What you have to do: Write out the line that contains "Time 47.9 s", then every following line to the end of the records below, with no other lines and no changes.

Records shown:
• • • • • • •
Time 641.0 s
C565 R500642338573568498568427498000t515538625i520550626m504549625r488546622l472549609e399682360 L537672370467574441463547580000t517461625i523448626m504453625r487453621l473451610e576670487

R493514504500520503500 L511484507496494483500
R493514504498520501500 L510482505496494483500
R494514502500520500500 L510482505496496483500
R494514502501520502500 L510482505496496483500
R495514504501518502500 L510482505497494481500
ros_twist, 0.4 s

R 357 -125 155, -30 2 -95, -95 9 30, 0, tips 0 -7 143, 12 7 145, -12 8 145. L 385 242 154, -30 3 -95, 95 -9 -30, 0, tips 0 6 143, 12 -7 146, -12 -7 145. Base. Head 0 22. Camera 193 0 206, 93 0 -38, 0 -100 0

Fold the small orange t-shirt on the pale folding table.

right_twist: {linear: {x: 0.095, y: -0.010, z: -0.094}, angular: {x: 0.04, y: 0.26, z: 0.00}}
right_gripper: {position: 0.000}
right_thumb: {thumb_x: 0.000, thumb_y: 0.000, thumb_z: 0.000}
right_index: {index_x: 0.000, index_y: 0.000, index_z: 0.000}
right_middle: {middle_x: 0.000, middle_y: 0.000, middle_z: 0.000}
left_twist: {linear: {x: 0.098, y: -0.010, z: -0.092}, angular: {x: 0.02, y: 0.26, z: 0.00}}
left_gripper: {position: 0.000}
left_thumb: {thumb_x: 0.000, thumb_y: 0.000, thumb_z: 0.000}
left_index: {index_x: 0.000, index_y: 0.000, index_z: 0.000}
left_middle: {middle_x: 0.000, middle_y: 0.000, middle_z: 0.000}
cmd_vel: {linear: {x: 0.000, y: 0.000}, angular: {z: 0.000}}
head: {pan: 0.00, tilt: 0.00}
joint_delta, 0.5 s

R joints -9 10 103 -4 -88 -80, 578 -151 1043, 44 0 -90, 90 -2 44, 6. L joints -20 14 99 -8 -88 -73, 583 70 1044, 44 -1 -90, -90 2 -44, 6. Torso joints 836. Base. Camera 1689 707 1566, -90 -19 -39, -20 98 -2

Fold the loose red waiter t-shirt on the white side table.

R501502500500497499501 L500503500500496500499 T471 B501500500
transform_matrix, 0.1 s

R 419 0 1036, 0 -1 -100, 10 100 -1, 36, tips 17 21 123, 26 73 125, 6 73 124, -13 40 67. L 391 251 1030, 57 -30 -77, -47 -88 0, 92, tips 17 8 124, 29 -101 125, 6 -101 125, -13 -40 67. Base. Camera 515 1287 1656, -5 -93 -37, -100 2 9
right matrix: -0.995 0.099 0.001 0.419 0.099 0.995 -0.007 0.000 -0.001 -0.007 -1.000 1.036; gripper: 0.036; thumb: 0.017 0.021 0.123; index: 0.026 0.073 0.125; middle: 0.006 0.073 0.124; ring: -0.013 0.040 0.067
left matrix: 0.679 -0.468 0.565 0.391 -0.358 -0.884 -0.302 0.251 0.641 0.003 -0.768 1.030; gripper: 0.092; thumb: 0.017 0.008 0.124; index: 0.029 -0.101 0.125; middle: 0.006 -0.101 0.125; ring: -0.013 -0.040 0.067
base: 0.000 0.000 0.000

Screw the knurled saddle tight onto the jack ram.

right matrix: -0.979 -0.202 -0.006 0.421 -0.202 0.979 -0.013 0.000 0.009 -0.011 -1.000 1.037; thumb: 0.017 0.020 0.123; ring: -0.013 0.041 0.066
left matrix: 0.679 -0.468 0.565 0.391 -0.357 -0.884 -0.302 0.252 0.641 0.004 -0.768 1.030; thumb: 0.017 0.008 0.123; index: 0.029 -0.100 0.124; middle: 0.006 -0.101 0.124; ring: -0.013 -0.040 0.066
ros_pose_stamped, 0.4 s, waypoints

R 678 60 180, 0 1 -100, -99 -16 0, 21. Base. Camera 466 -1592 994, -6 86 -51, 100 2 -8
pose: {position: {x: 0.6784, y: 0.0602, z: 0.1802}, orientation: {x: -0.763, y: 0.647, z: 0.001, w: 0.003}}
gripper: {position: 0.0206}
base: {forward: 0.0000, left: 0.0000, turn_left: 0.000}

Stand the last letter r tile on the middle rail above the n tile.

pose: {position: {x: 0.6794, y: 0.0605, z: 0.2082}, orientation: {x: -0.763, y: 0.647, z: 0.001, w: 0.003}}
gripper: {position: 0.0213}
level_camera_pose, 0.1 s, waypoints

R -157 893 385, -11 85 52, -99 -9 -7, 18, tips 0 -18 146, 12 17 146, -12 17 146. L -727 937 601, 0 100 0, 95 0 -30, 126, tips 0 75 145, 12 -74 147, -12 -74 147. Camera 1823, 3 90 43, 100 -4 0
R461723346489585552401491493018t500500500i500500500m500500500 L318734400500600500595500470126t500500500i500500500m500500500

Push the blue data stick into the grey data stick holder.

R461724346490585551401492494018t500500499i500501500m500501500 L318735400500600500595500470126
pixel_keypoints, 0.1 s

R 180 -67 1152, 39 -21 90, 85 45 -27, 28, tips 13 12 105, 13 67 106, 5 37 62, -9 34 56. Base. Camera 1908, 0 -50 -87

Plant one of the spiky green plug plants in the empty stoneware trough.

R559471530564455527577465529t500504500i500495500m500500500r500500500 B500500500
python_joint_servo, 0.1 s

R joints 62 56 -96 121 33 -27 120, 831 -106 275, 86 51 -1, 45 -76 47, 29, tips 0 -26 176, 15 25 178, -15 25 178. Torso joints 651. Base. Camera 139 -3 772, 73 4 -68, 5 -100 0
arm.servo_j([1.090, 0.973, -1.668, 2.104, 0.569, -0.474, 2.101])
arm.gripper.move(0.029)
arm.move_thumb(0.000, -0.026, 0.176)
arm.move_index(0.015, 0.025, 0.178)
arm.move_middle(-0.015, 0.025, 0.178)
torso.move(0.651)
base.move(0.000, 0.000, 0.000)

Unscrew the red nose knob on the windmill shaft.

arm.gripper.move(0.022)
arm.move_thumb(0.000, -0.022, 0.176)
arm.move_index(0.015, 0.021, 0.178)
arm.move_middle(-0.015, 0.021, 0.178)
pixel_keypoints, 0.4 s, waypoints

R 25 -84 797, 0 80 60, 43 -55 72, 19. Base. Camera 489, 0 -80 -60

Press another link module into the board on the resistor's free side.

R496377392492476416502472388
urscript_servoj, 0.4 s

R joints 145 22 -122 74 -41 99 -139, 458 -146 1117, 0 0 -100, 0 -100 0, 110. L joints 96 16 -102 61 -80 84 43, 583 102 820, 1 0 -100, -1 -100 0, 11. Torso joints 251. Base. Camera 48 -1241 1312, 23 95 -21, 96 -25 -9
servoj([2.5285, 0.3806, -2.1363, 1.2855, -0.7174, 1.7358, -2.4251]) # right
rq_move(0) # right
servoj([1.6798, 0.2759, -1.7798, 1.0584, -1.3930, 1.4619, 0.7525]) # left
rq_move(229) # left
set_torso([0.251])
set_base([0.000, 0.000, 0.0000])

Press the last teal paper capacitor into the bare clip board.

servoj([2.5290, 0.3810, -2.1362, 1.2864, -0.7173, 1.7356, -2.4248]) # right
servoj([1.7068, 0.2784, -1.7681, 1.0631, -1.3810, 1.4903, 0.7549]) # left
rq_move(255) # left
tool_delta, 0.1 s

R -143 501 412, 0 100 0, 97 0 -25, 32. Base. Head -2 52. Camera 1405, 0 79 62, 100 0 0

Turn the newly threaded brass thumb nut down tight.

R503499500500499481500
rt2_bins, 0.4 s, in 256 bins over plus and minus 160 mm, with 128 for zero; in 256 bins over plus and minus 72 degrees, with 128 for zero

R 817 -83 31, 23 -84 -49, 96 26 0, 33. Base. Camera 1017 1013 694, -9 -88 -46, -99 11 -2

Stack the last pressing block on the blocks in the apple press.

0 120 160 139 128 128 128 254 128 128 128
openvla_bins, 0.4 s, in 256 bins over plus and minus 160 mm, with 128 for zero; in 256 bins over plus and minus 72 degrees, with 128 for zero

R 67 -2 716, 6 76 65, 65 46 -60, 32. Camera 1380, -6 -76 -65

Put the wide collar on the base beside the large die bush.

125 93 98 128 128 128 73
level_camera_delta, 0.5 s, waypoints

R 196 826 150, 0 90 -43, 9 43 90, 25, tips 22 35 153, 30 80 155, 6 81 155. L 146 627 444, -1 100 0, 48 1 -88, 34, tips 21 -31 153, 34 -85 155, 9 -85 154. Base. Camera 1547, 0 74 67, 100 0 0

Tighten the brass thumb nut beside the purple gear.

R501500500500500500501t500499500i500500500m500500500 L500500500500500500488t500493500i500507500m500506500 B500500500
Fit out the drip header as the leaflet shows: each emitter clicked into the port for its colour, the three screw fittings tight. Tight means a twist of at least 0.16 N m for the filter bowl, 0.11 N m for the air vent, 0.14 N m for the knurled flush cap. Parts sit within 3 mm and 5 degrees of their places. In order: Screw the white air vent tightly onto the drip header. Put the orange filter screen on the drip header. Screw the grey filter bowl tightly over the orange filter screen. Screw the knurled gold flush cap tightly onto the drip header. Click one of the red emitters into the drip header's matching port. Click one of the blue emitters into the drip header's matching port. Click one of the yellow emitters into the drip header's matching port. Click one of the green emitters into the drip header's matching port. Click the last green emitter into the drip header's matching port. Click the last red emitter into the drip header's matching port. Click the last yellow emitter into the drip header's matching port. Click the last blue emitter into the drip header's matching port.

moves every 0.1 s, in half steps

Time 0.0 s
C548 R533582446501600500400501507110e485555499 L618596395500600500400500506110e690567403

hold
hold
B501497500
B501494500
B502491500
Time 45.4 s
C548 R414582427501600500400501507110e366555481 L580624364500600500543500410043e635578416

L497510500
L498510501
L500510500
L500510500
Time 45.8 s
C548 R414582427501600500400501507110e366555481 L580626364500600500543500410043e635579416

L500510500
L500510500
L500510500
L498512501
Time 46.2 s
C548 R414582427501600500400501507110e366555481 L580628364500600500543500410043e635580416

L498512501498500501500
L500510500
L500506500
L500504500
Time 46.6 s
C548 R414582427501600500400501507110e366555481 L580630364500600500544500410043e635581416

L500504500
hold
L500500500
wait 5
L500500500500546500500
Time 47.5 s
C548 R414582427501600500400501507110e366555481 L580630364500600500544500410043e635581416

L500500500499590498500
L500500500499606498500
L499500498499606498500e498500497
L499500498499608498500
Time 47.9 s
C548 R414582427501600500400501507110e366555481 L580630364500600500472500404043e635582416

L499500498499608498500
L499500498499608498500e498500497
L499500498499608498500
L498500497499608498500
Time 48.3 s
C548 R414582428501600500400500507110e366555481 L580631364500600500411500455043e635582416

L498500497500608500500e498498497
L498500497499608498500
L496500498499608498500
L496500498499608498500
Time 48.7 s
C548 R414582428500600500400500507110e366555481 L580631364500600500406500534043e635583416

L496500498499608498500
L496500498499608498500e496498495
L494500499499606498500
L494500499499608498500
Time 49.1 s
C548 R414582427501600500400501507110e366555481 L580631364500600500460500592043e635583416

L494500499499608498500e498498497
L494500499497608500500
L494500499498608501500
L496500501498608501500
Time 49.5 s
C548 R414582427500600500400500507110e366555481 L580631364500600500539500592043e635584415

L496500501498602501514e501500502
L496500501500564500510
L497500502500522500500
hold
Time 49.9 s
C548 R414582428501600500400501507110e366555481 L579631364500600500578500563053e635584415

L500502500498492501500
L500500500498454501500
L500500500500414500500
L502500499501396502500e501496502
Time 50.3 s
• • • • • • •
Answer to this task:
Time 47.9 s
C548 R414582427501600500400501507110e366555481 L580630364500600500472500404043e635582416

L499500498499608498500
L499500498499608498500e498500497
L499500498499608498500
L498500497499608498500
Time 48.3 s
C548 R414582428501600500400500507110e366555481 L580631364500600500411500455043e635582416

L498500497500608500500e498498497
L498500497499608498500
L496500498499608498500
L496500498499608498500
Time 48.7 s
C548 R414582428500600500400500507110e366555481 L580631364500600500406500534043e635583416

L496500498499608498500
L496500498499608498500e496498495
L494500499499606498500
L494500499499608498500
Time 49.1 s
C548 R414582427501600500400501507110e366555481 L580631364500600500460500592043e635583416

L494500499499608498500e498498497
L494500499497608500500
L494500499498608501500
L496500501498608501500
Time 49.5 s
C548 R414582427500600500400500507110e366555481 L580631364500600500539500592043e635584415

L496500501498602501514e501500502
L496500501500564500510
L497500502500522500500
hold
Time 49.9 s
C548 R414582428501600500400501507110e366555481 L579631364500600500578500563053e635584415

L500502500498492501500
L500500500498454501500
L500500500500414500500
L502500499501396502500e501496502
Time 50.3 s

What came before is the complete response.